Die Regenerationskraft der Natur ist stark. Nach nur wenigen Wochen des Corona-Lockdowns werden viele verschmutzte Bäche und Flüsse sauber und man kann erstmals bis zum Grund sehen. Da viele Fabriken stillstehen und weniger Autos und Flugzeuge unterwegs sind, gehen die Emissionen von Luftschadstoffen und Treibhausgasen drastisch zurück. Allein in den ersten Wochen nach dem Ausbruch der Pandemie sanken die Treibhausgasemissionen in China um etwa 25%, das entspricht 200 Millionen Tonnen CO2 – so viel, wie Argentinien in einem Jahr ausstößt. Anfang April sind weltweit nur noch ein Viertel so viele Flugzeuge in der Luft als im vergangenen Jahr.

Entwicklung des Aufkommens an Passagierflügen in China und Europa seit Ende Februar 2020  (Flightradar24)
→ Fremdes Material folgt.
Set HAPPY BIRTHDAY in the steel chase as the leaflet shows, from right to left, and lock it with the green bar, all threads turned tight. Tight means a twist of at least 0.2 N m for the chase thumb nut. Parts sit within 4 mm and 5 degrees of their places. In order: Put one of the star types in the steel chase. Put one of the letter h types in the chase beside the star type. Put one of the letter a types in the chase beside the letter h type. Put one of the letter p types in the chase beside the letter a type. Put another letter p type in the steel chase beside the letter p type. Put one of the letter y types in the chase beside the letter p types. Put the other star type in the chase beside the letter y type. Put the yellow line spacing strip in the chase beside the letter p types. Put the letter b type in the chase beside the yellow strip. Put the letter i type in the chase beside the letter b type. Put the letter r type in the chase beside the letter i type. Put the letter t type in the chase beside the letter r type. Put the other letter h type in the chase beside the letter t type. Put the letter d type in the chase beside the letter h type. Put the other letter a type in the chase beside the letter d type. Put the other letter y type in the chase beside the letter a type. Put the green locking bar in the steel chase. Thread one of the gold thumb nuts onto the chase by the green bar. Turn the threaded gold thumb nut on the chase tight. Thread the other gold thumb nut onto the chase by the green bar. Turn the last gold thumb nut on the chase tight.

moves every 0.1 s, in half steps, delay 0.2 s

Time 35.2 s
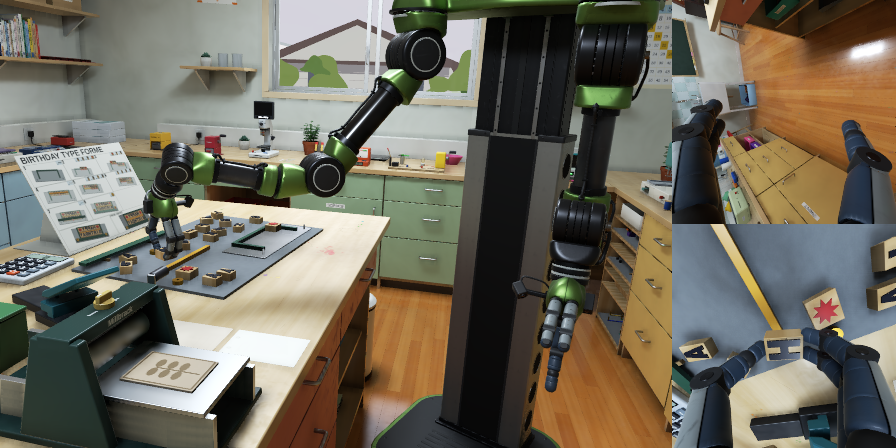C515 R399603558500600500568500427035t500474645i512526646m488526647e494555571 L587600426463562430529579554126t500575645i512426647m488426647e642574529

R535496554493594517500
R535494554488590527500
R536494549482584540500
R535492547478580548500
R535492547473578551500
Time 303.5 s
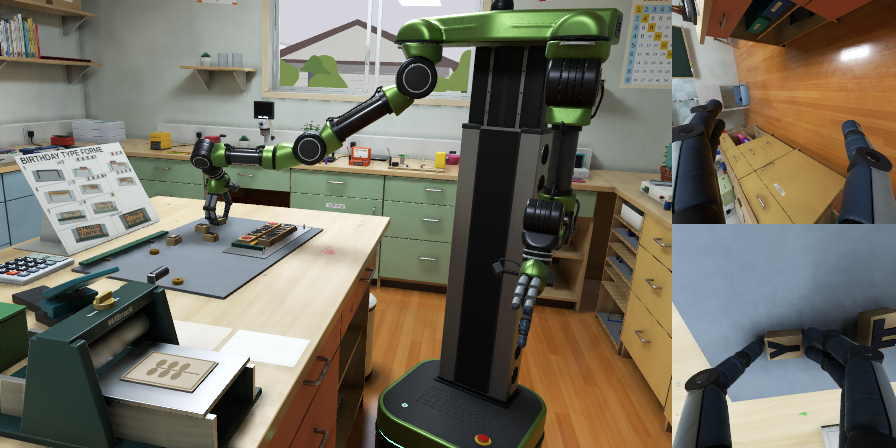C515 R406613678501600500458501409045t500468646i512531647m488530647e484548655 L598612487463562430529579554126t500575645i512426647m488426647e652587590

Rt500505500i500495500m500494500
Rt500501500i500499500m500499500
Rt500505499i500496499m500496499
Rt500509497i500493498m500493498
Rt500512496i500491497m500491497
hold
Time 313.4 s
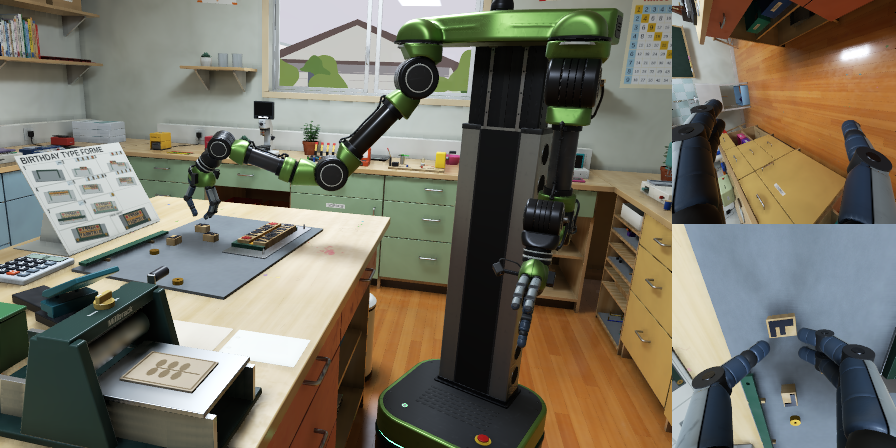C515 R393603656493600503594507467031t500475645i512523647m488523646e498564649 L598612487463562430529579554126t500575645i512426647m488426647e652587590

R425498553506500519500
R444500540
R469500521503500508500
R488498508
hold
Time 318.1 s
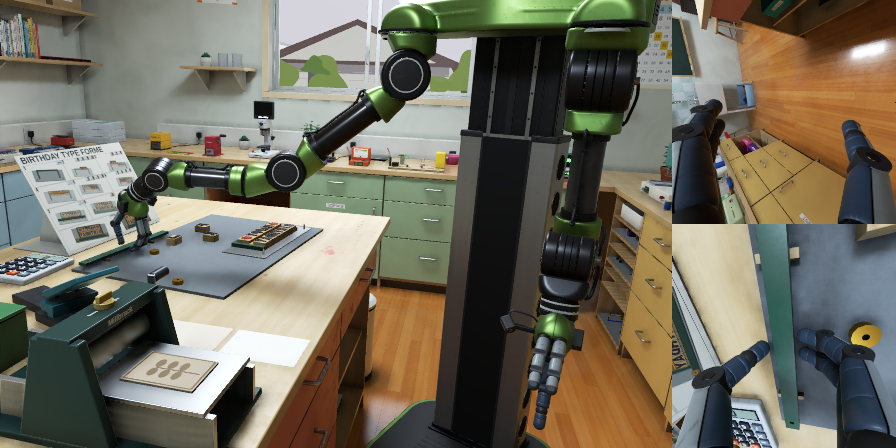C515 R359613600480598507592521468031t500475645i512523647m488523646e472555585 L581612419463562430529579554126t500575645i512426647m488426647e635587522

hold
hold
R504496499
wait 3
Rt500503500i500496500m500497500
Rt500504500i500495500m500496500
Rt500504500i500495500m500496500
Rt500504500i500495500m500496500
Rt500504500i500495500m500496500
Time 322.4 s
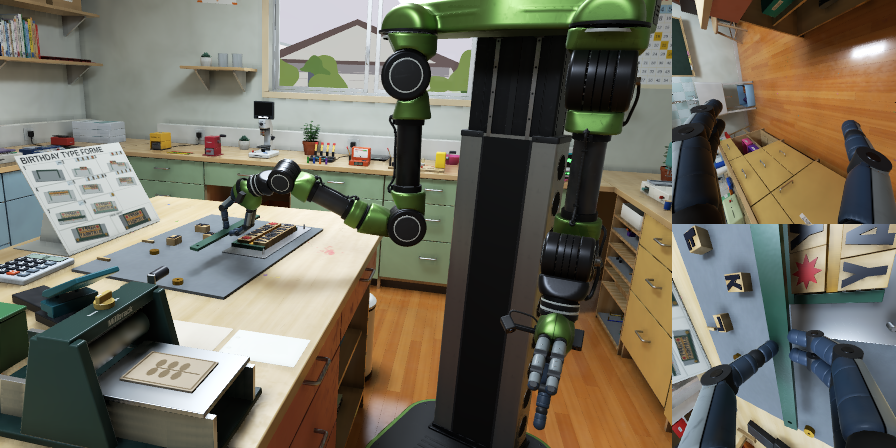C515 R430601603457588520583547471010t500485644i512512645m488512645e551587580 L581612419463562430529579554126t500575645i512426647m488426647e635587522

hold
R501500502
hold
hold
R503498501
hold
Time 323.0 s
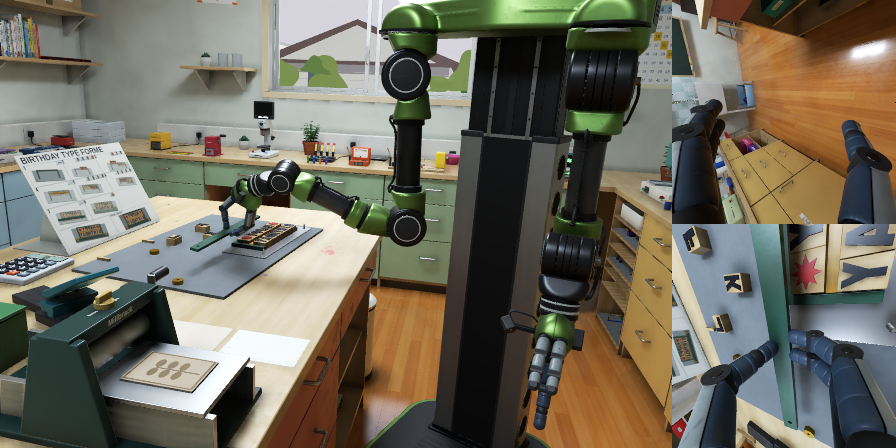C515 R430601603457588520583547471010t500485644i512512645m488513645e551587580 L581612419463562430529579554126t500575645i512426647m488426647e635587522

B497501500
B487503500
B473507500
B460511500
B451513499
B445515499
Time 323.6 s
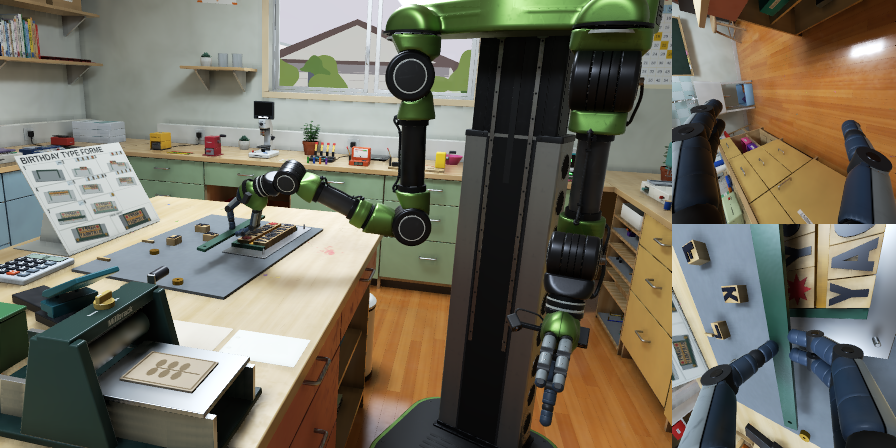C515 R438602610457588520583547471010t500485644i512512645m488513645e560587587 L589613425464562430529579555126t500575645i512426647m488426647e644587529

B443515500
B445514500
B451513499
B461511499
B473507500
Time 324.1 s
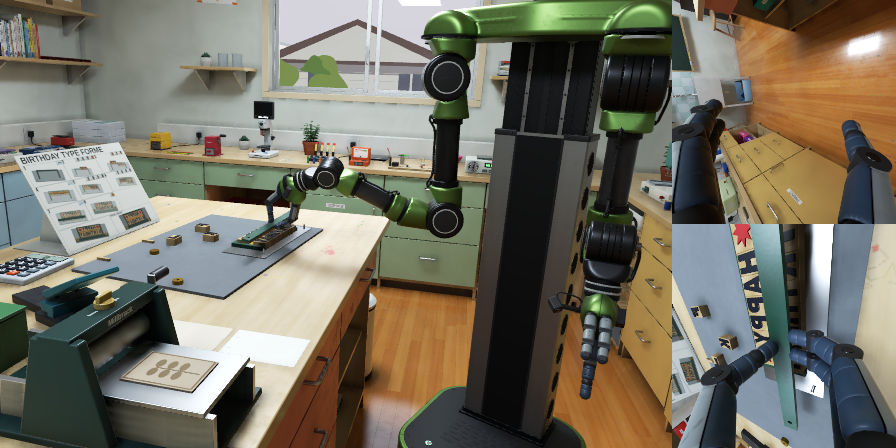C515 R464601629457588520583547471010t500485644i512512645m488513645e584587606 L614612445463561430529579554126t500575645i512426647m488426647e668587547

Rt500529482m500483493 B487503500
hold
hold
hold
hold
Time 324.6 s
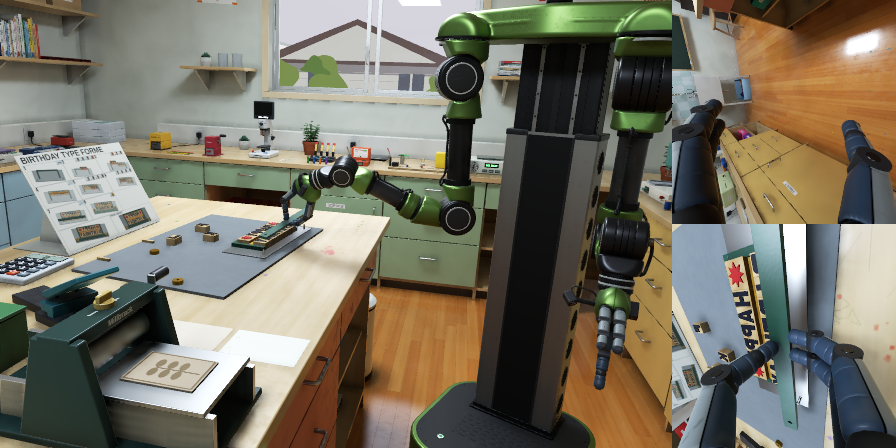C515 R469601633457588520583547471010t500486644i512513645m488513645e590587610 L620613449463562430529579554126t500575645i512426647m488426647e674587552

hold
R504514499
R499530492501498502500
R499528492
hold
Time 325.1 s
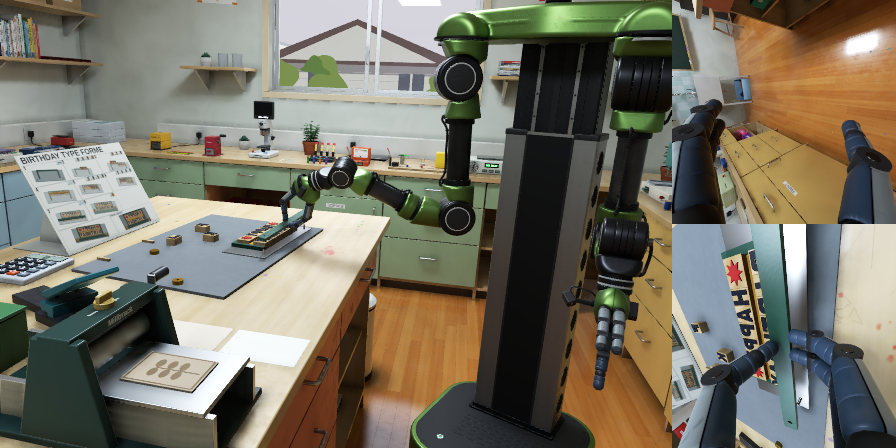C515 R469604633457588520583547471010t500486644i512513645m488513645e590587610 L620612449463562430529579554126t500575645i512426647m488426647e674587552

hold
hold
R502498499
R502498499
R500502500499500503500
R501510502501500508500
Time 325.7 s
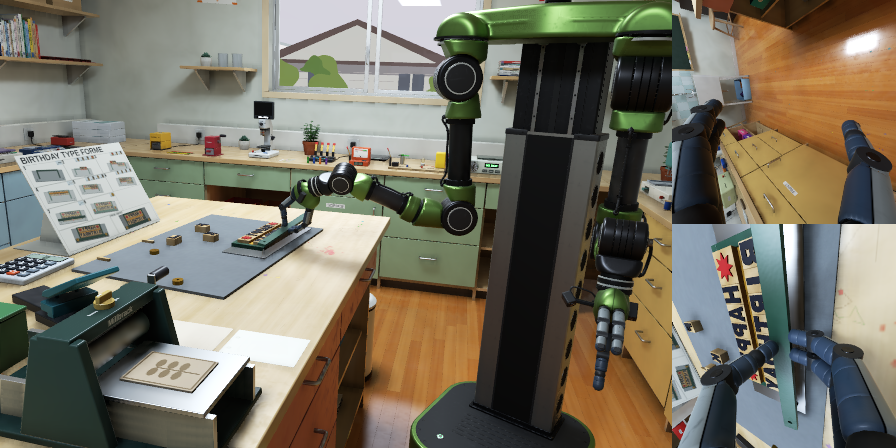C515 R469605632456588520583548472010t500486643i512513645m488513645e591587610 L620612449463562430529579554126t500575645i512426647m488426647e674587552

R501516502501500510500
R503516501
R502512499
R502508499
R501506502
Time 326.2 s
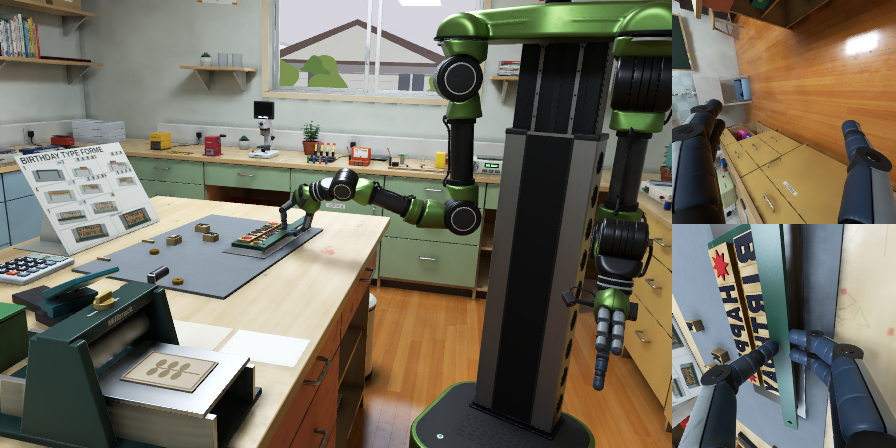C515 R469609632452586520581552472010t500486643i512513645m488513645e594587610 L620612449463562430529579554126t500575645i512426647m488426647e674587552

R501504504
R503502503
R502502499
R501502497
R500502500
Das Bild, welches die Utopisten und Visionäre diese Tage zeichnen, zeigt eine Menschheit, die nach Corona den Neuanfang wagen will. Kooperieren will. MIT der Natur und nicht GEGEN die Natur wirtschaften und ihre Gesetze respektieren will.Es muss nicht bei Null gestartet werden, denn der Umbau hin zu einer naturbewahrenden Wirtschaftsordnung hat schon vor Corona begonnen. Die EU will bis 2030 ein Drittel ihres Energiebedarfs aus erneuerbaren Energien decken. Überall auf der Welt experimentieren Kommunen mit nachhaltiger, unabhängiger Lebensmittel- und Energieversorgung. In den urbanen Communities etablieren sich unaufhaltsam nachhaltige Trends wie Konsumverzicht, Tauschbörsen und das Auto als Statussymbol verliert zunehmend an Attraktivität unter den Führerscheinanfängern in den europäischen Metropolen. Die türkische Regierung hat 2017 unter der Schirmherrschaft der First Lady Ermine Erdoğan eine mehrjährige Zero-Waste-Kampagne ins Rollen gebracht. Recycling und Müllreduktion sowie die Vermeidung von Plastikmüll im Meer sind die großen Ziele der Kampagne.

Rückgang der Stickstoffdioxid-Luftverschmutzung in China seit Ausbruch der Corona-Pandemie  (ESA, NASA)

Diese Öko-Trends entspringen dem Bedürfnis und der Notwendigkeit, unser naturzerstörendes kapitalistisches „Wirtschaftswachstumssystem“ zu einer sogenannten Postwachstumsökonomie umzubauen. In dieser wird globalisierte Wertschöpfung, Produktion und Handel zugunsten einer lokalen und regionalen Selbstversorgung zurückgebaut. Sanfter, regionaler Ökotourismus wird zum Megatrend. Auch die „Circular Economy“, bei der alle Rohstoffe in möglichst geschlossenen Kreisläufen im Einsatz reduziert, wiederbenutzt und wiederverwertet werden, könnte zum neuen Standard werden. Der Einsatz von Erdöl, Erdgas und Kohle wird vollständig durch nachhaltige Rohstoffe und Energieträger ersetzt. Wenn die Menschheit den Neustart nach dem Corona-Shutdown dazu nutzt, um diesen Öko-Trends zum Durchbruch zu verhelfen, könnte der Umbau zur Postwachstumsgesellschaft in kürzester Zeit gelingen. Denn jedes System, das einmal heruntergefahren wird, kann viel einfacher neu aufgesetzt werden. Das gilt für Computer wie auch für Wirtschaftssysteme.

Es sind jetzt die Utopisten und Visionäre gefragt, ein positives Zukunftsbild zu zeichnen und Zuversicht zu verbreiten. Denn Angst ist ein schlechter Berater und eine verängstige Weltbevölkerung wird keine Experimente wagen und sich nach „back to normal“ sehnen.Wenn aber Zuversicht, Innovationskraft und Mut die Angst besiegt, dann wird die Welt nach Corona eine bessere sein. Solidarischer, entschleunigt, grüner.